Says I to the lassie will ye walk for a while.
I’ll buy ye a bonnet and we’ll do it in style,
My kilt is the tartan of the Gordon RU.
She looked at me shyly and said, Is that true?

Chorus

A Gordon for me, a Gordon for me.
If you’re not a Gordon you’re no use to me,
The Eastwoods are braw, the Randwicks an a’
But the cocky wee Gordon's the pride of them all.

2nd Verse

I courted that girl on the Banks of the Dee.
And made up my mind she was fashioned for me,
And soon I was thinking how nice it would be
If she would consent to get married to me.
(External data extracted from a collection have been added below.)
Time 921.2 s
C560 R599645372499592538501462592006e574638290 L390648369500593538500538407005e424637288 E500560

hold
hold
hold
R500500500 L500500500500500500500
The day we were wed the grass was so green,
The sun was as bright as the light in her een,
Now we’ve two bonnie lassies who sit on her knee.
While she sings the song that she once sang to me.

Chorus

A Gordon for me, a Gordon for me.
If you’re not a Gordon you’re no use to me,
The Eastwoods are braw, the Randwicks an a’
But the cocky wee Gordon's the pride of them all.